Ratnakomala, 2007. konsep jujur,adil, dan bertanggung jawab dalam konsep Islam ( online, diakses pada tanggal 5 April 2008, http:// ratnakomala.blogspot.com/)

http://syariahonline.htm/konsultasi (online, diakses pada tanggal 5 April 2008)

Fatkhul Anas, 2007 filosofi blangkon (online, diakses pada tanggal 5 April 2008, www.satriakelana.org)

Yudhistira, 2008. Filosifi Blangkon Dari Sisi yang Berbeda (online, diakses pada tanggal 5 April 2008. www.pintunet.com)

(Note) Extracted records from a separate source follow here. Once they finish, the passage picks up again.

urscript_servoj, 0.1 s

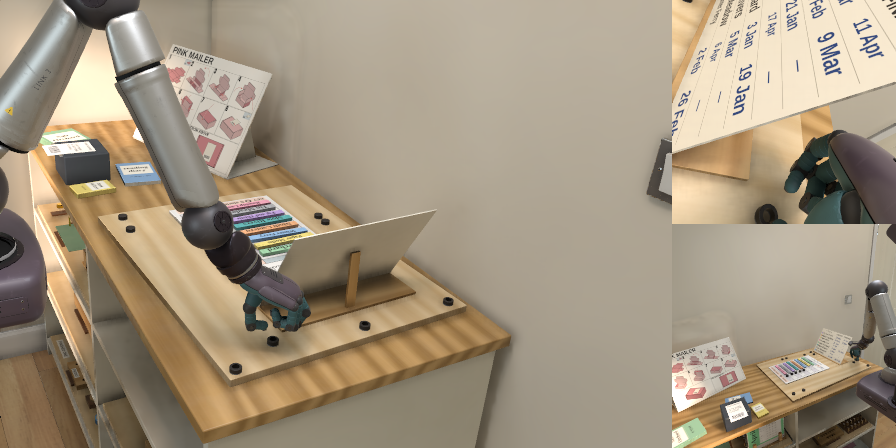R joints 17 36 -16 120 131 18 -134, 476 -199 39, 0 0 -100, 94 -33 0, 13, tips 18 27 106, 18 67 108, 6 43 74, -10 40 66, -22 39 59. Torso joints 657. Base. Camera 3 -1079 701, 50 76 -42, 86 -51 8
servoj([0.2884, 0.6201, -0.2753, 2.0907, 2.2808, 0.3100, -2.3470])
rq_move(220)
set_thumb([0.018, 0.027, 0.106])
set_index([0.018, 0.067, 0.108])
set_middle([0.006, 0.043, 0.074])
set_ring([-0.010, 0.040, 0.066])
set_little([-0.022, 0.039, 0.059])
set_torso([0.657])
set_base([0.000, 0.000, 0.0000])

Uchjana, Onong, 2002. Dinamika Komunikasi cetakan ke lima. Bandung : PT Remaja Rosdakarya.

Soekanto, Soerjono, 1987. Sosiologi Suatu Pengantar cetakan ke tiga. Jakarta : CV. Rajawali.

Mulyana, Deddy, 2004, Komunikasi Efektif: Suatu pendekkatan Lintas budaya . Bandung : PT Remaja Rosdakarya.